Monday, May 25, 2015

Punditry Gone Mad

Punditry is all mad, of course, and is mainly about confirming audience biases. Here's a particularly egregious example from the camera industry.

A popular column (essay, blog post), oft repeated by the internet-famous, runs thus:

The camera industry is in trouble, sales are dropping, fast. People are taking more and more pictures with cell phones and buying fewer and fewer real cameras. The solution for camera makers is to woo the cell phone users to real cameras, and the way to do that is to put such and such feature into a camera.

The fact that Nikon et al don't is evidence that they are stupid, and that I am smart.

This is unadulterated pandering. The implication is that the audience, being very much like the pundit, are also smarter than Nikon management. Then a jolly good time can be had arguing about precisely which mix of obscure features would save Nikon from the cell phones, and everyone gets to feel very clever and they get to have a great time talking about one of their favorite things, fancy cameras.

Somewhere in here is the planted assumption that cell phone users can be wooed, en masse, to cameras, if only you got the mix of features right. An essential part of this assumption is that cell phone picture-takers are dissatisfied with the phone's camera.

It fails them in low light. Sometimes it fails them shooting action. Therefore, the argument goes, the cell phone picture-taker is simply waiting for a better solution.

The problem here is that the cell phone picture-taker doesn't care. Oh, they're a little sad the pictures didn't work out, but they're not crushed.

Because pictures are disposable ephemera, and simply not important.

This is the vital point the average internet camera enthusiast cannot grasp. Pictures are not important.
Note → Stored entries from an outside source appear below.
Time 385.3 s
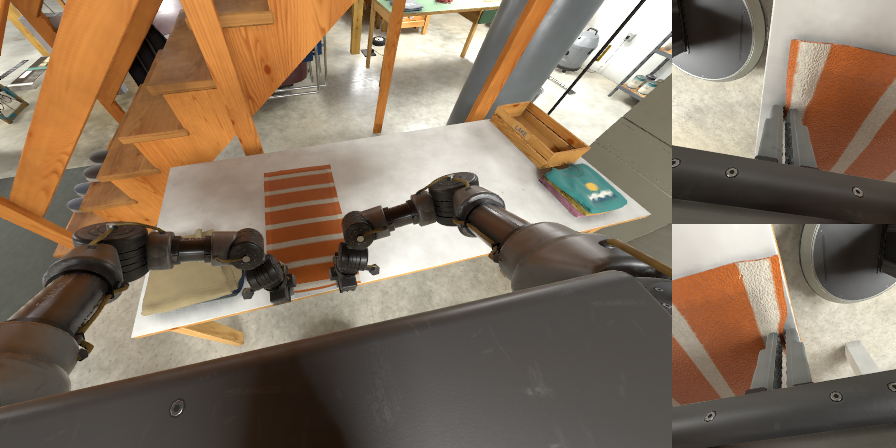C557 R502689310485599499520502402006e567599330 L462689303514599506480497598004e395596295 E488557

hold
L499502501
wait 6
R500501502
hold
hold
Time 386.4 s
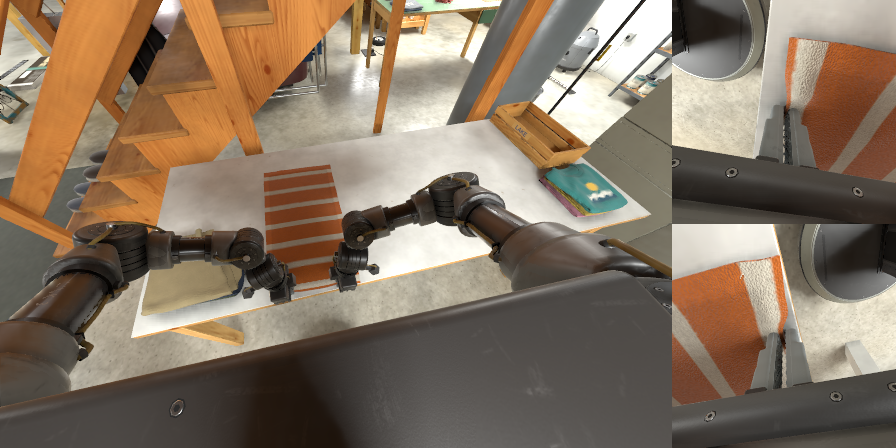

Image quality is not important.

To the average reader of Thom Hogan, LuLa, Ming Thein, and no doubt dozens of others, this is a literally incomprehensible attitude. No wonder the aforementioned pat bit of canned rumination, coughed up whenever there's nothing else to bleat about, always sells so well.

Without understanding how people understand photographs, in the mass, you cannot begin to understand how to sell photograph-taking equipment.

And the internet-famous pundits, mostly, don't understand.